The Myanmar military regime’s execution of four pro-democracy leaders has sparked outrage from the United Nations, multiple countries, as well as regional blocs like the Association of Southeast Asian Nations. India has stayed silent. That is a mistake — not just from a moral perspective but also from a strategic standpoint. The four activists, including a former lawmaker and hip-hop star, were accused by Myanmar’s junta of ‘terrorism’, but all the evidence suggests that their only crime was to fight for democracy. They were among the leaders of the mass protests that broke out across Myanmar after the military coup last year.
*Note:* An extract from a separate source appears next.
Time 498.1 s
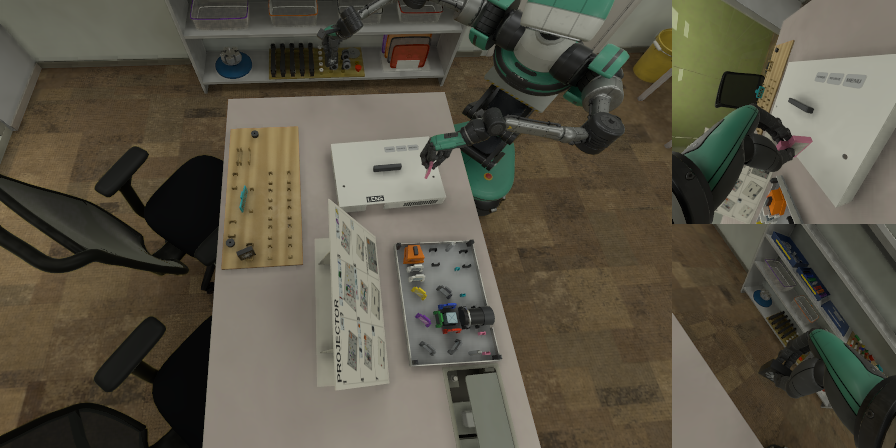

Their trials were conducted behind closed doors by military courts. U Phyo Zeya Thaw, the former lawmaker who has been killed, was a member of Aung San Suu Kyi’s National League for Democracy. Ms Suu Kyi, who effectively led the country between 2016 and 2021 after her party won Myanmar’s first democratic elections in decades, is being held in solitary confinement. For the military, the executions serve as a message to all opponents that the junta is not bound by either law or precedent.
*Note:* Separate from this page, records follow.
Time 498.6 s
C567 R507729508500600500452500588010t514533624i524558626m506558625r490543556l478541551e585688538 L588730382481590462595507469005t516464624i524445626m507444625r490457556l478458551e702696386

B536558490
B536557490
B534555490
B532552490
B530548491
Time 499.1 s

The death penalty for the pro-democracy activists is also a stinging reminder to nations like India of the limitations of a strategy of accommodation towards the Myanmar military. New Delhi has tried to engage with the country’s uniformed rulers, even sending its foreign secretary for a visit to Myanmar last December. India’s security concerns in the Northeast require some cooperation with Myanmar. New Delhi is also understandably worried about Beijing using the West’s treatment of Myanmar as a pariah to strengthen its footprint there. But the absence of even a gentle rebuke from India is hard to justify when the world’s largest democracy has a next-door neighbour that considers democratic opposition to the government an act of terrorism. Morally, it makes New Delhi appear unprincipled at a time when even Cambodia’s authoritarian prime minister, Hun Sen, has spoken against the executions. Strategically, it conveys the idea that India is so weak-kneed about defending its interests in the region that it is willing to mimic China’s response to events in Myanmar. But New Delhi can never out-manoeuvre Beijing by copying it. To challenge China in their shared neighbourhood, India must stand up for what makes it different; for what makes it India.